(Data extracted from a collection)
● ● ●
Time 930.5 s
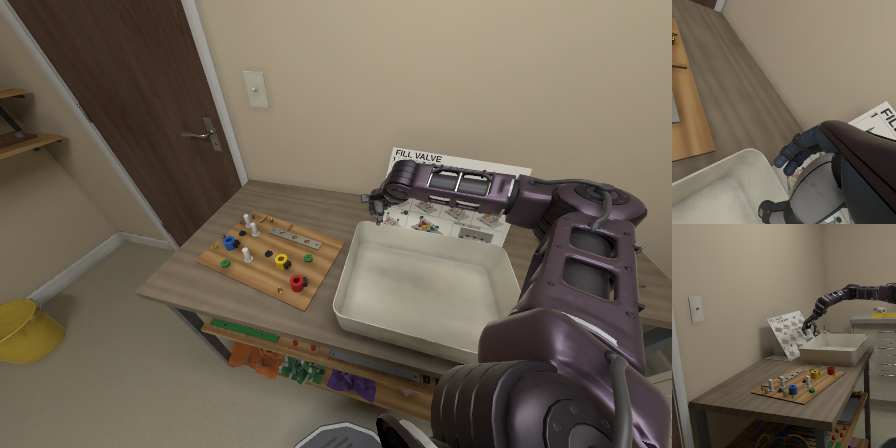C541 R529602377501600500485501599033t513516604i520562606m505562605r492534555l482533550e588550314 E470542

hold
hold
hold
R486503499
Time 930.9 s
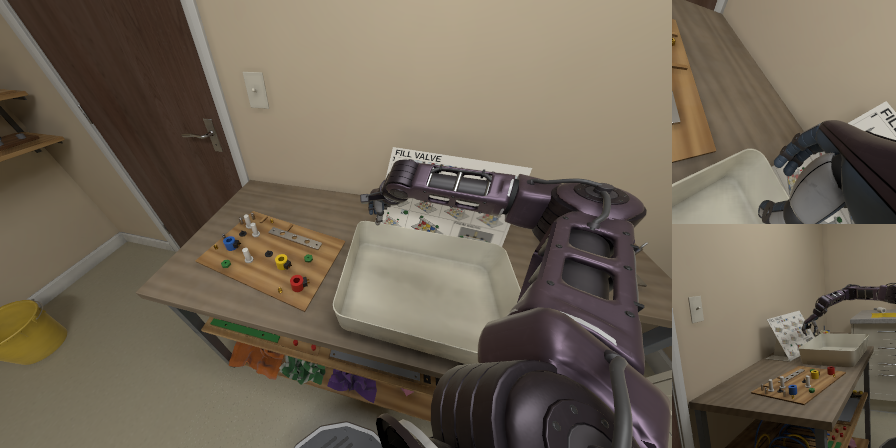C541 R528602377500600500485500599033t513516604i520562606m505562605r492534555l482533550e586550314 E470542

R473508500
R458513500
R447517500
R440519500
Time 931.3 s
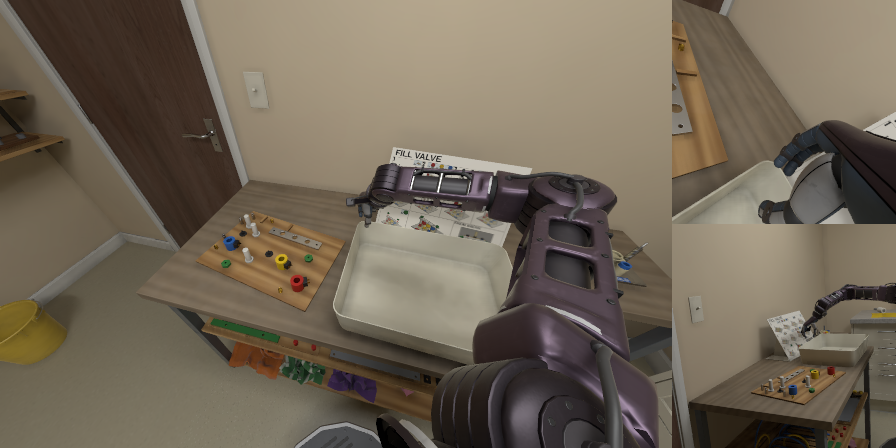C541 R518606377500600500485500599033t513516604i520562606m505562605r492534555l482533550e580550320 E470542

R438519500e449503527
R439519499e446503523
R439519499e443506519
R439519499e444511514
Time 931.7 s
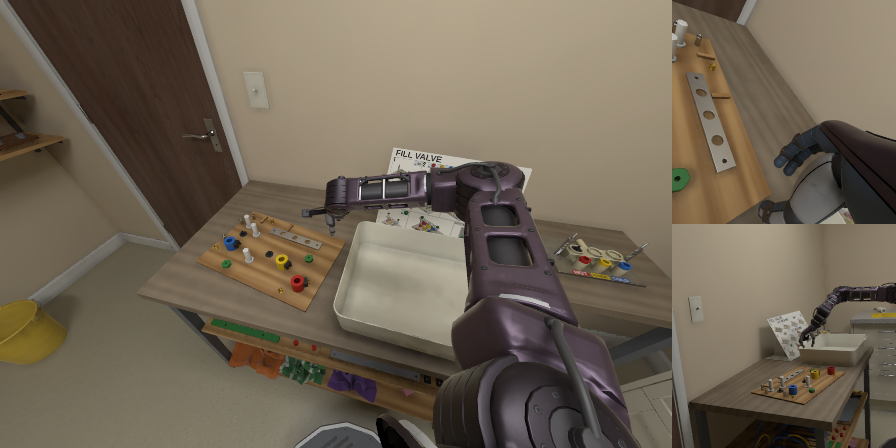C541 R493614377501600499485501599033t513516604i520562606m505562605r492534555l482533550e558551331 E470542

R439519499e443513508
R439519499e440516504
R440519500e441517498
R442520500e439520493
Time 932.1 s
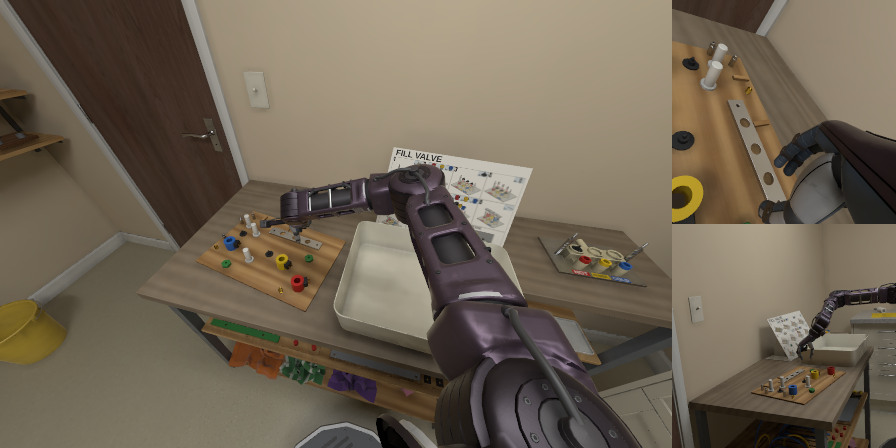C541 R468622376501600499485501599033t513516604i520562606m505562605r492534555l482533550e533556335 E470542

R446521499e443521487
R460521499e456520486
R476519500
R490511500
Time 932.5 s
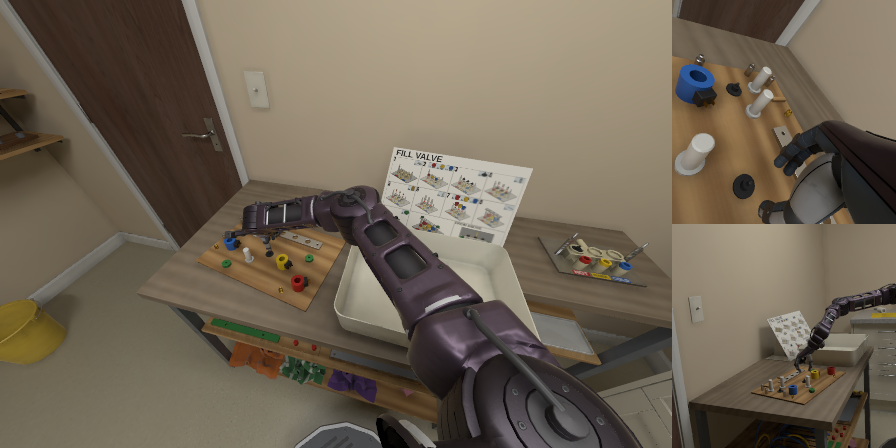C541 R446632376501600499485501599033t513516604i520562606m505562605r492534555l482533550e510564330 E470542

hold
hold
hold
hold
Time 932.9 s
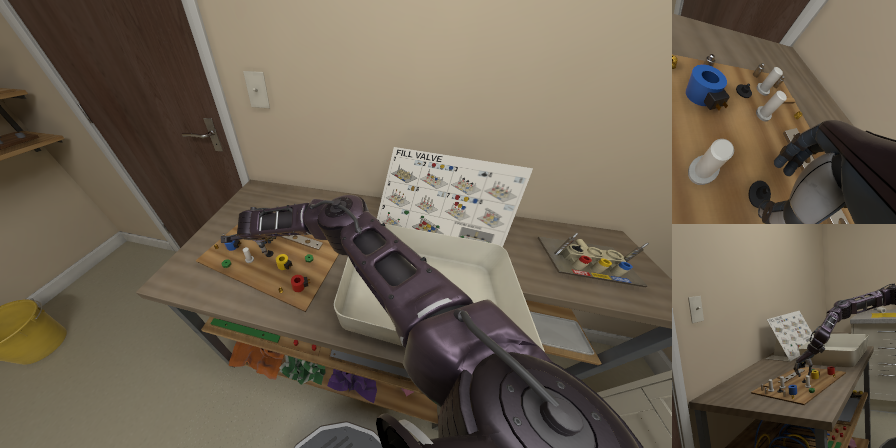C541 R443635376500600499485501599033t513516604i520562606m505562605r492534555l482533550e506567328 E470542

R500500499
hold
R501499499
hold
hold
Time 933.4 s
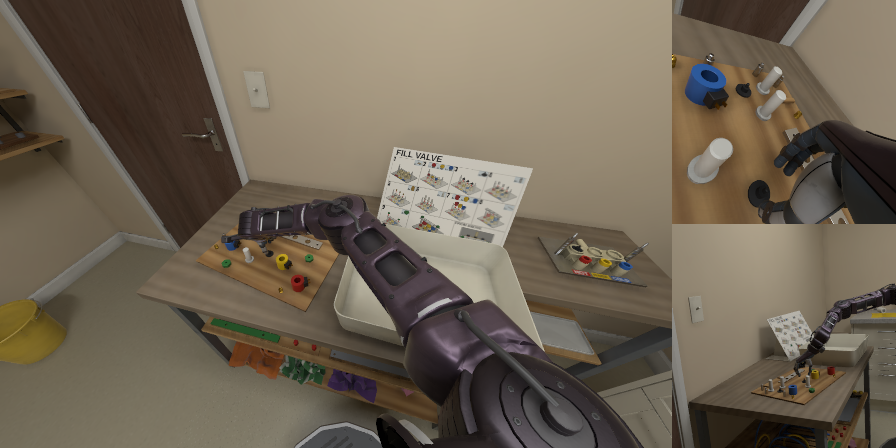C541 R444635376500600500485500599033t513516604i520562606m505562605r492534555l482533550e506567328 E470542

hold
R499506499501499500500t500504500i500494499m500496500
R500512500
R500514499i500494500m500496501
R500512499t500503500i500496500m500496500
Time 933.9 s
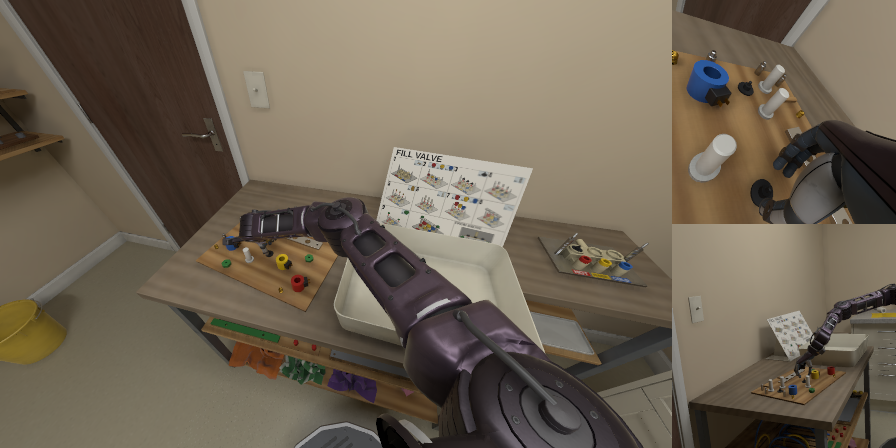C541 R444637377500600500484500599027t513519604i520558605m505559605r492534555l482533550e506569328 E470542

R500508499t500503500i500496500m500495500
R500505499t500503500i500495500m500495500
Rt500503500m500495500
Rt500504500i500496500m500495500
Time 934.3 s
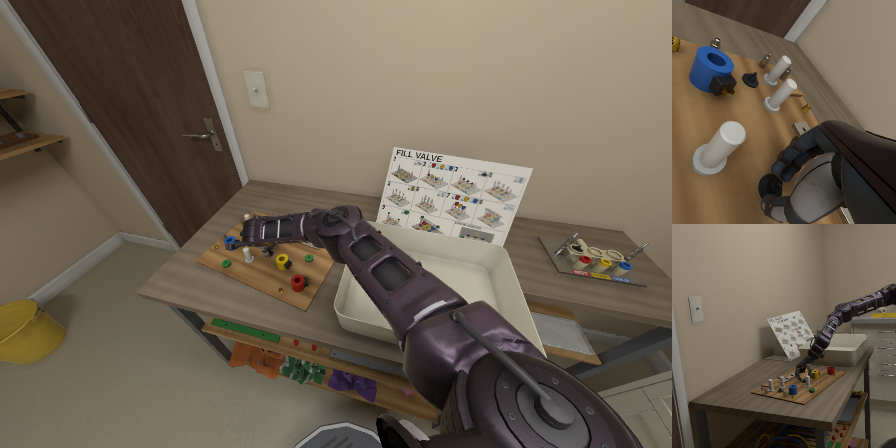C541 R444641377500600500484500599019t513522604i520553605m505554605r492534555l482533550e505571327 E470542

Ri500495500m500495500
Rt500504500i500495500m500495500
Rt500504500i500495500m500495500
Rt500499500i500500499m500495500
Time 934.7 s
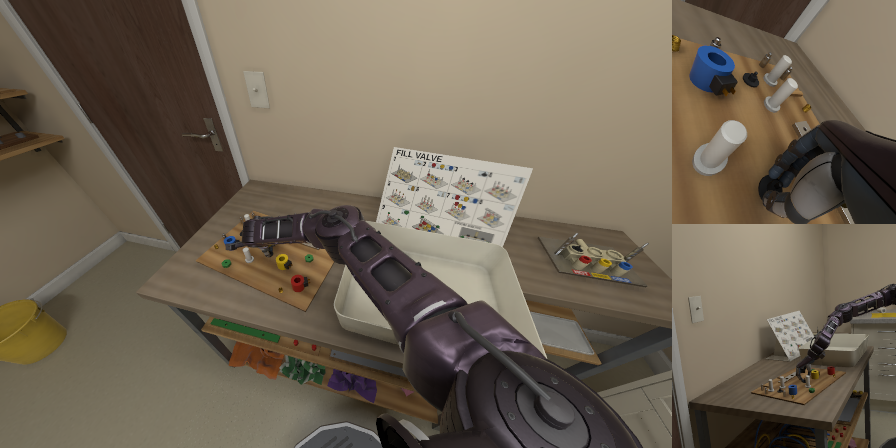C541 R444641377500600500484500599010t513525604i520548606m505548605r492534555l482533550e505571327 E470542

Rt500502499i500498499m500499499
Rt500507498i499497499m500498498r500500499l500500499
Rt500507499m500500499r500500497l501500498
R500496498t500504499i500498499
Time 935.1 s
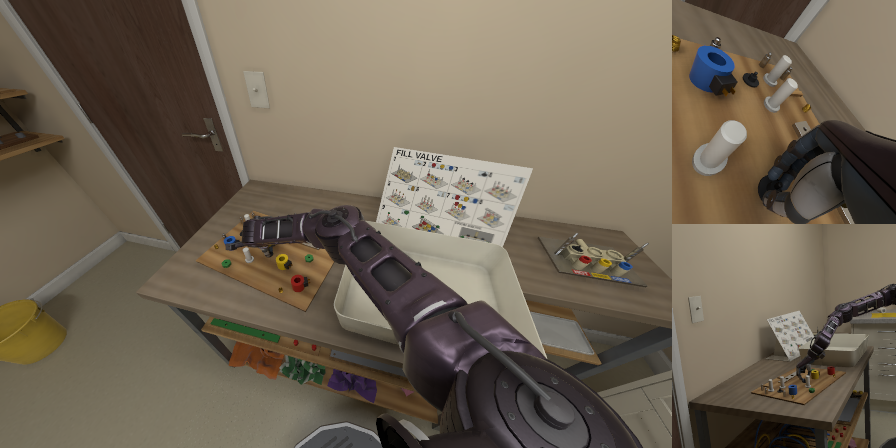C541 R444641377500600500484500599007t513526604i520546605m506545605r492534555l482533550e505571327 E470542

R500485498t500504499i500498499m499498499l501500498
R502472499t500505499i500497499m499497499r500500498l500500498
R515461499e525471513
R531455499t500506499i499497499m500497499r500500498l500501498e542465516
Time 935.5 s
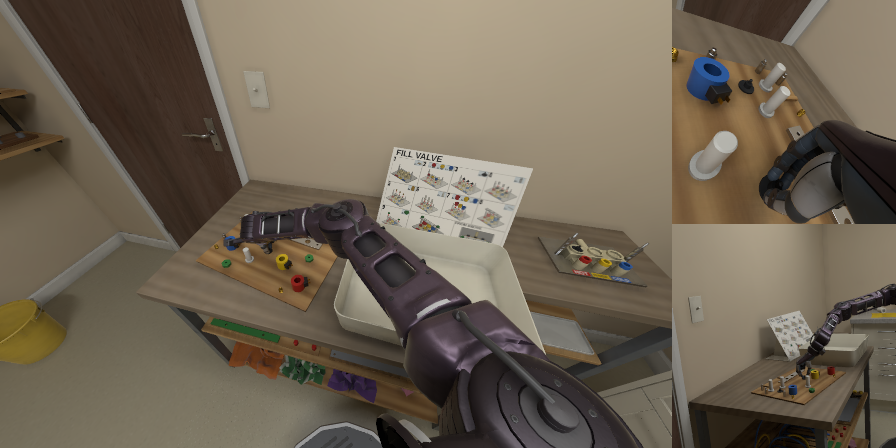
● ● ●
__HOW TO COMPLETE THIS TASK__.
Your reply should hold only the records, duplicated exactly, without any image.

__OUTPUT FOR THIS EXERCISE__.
Time 930.5 s
C541 R529602377501600500485501599033t513516604i520562606m505562605r492534555l482533550e588550314 E470542

hold
hold
hold
R486503499
Time 930.9 s
C541 R528602377500600500485500599033t513516604i520562606m505562605r492534555l482533550e586550314 E470542

R473508500
R458513500
R447517500
R440519500
Time 931.3 s
C541 R518606377500600500485500599033t513516604i520562606m505562605r492534555l482533550e580550320 E470542

R438519500e449503527
R439519499e446503523
R439519499e443506519
R439519499e444511514
Time 931.7 s
C541 R493614377501600499485501599033t513516604i520562606m505562605r492534555l482533550e558551331 E470542

R439519499e443513508
R439519499e440516504
R440519500e441517498
R442520500e439520493
Time 932.1 s
C541 R468622376501600499485501599033t513516604i520562606m505562605r492534555l482533550e533556335 E470542

R446521499e443521487
R460521499e456520486
R476519500
R490511500
Time 932.5 s
C541 R446632376501600499485501599033t513516604i520562606m505562605r492534555l482533550e510564330 E470542

hold
hold
hold
hold
Time 932.9 s
C541 R443635376500600499485501599033t513516604i520562606m505562605r492534555l482533550e506567328 E470542

R500500499
hold
R501499499
hold
hold
Time 933.4 s
C541 R444635376500600500485500599033t513516604i520562606m505562605r492534555l482533550e506567328 E470542

hold
R499506499501499500500t500504500i500494499m500496500
R500512500
R500514499i500494500m500496501
R500512499t500503500i500496500m500496500
Time 933.9 s
C541 R444637377500600500484500599027t513519604i520558605m505559605r492534555l482533550e506569328 E470542

R500508499t500503500i500496500m500495500
R500505499t500503500i500495500m500495500
Rt500503500m500495500
Rt500504500i500496500m500495500
Time 934.3 s
C541 R444641377500600500484500599019t513522604i520553605m505554605r492534555l482533550e505571327 E470542

Ri500495500m500495500
Rt500504500i500495500m500495500
Rt500504500i500495500m500495500
Rt500499500i500500499m500495500
Time 934.7 s
C541 R444641377500600500484500599010t513525604i520548606m505548605r492534555l482533550e505571327 E470542

Rt500502499i500498499m500499499
Rt500507498i499497499m500498498r500500499l500500499
Rt500507499m500500499r500500497l501500498
R500496498t500504499i500498499
Time 935.1 s
C541 R444641377500600500484500599007t513526604i520546605m506545605r492534555l482533550e505571327 E470542

R500485498t500504499i500498499m499498499l501500498
R502472499t500505499i500497499m499497499r500500498l500500498
R515461499e525471513
R531455499t500506499i499497499m500497499r500500498l500501498e542465516
Time 935.5 s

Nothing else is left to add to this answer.